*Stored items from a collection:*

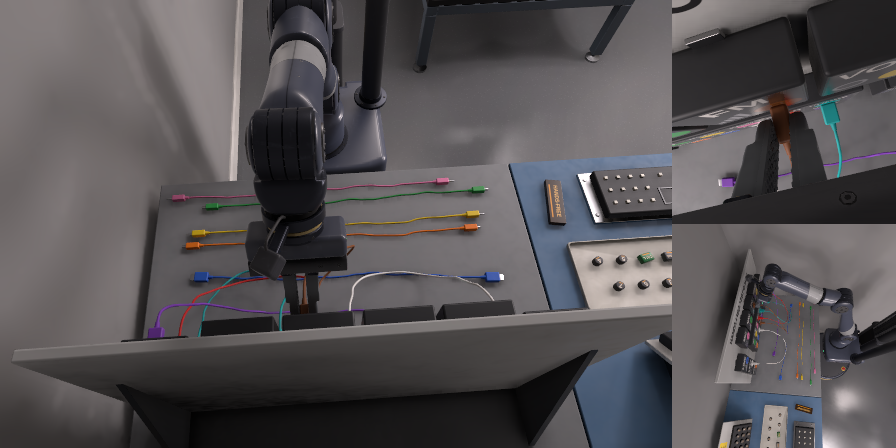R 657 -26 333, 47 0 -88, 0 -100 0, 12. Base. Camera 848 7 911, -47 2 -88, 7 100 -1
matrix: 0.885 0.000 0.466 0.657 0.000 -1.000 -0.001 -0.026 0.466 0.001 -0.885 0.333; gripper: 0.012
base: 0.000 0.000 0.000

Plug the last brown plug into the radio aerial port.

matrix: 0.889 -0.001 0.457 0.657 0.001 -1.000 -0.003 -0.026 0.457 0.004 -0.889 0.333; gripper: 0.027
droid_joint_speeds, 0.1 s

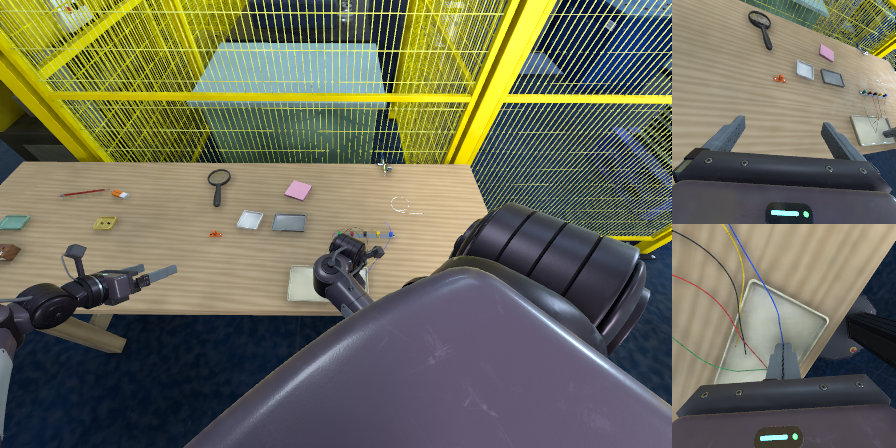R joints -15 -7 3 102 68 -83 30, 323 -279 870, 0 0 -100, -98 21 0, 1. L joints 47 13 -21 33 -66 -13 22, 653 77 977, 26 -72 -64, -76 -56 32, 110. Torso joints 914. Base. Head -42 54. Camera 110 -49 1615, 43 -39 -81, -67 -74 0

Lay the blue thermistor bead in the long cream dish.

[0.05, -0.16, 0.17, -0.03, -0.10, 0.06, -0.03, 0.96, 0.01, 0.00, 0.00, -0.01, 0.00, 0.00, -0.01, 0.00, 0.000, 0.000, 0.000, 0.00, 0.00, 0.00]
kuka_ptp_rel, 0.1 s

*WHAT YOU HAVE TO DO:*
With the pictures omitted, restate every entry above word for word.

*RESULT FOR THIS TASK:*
R 657 -26 333, 47 0 -88, 0 -100 0, 12. Base. Camera 848 7 911, -47 2 -88, 7 100 -1
matrix: 0.885 0.000 0.466 0.657 0.000 -1.000 -0.001 -0.026 0.466 0.001 -0.885 0.333; gripper: 0.012
base: 0.000 0.000 0.000

Plug the last brown plug into the radio aerial port.

matrix: 0.889 -0.001 0.457 0.657 0.001 -1.000 -0.003 -0.026 0.457 0.004 -0.889 0.333; gripper: 0.027
droid_joint_speeds, 0.1 s

R joints -15 -7 3 102 68 -83 30, 323 -279 870, 0 0 -100, -98 21 0, 1. L joints 47 13 -21 33 -66 -13 22, 653 77 977, 26 -72 -64, -76 -56 32, 110. Torso joints 914. Base. Head -42 54. Camera 110 -49 1615, 43 -39 -81, -67 -74 0

Lay the blue thermistor bead in the long cream dish.

[0.05, -0.16, 0.17, -0.03, -0.10, 0.06, -0.03, 0.96, 0.01, 0.00, 0.00, -0.01, 0.00, 0.00, -0.01, 0.00, 0.000, 0.000, 0.000, 0.00, 0.00, 0.00]
kuka_ptp_rel, 0.1 s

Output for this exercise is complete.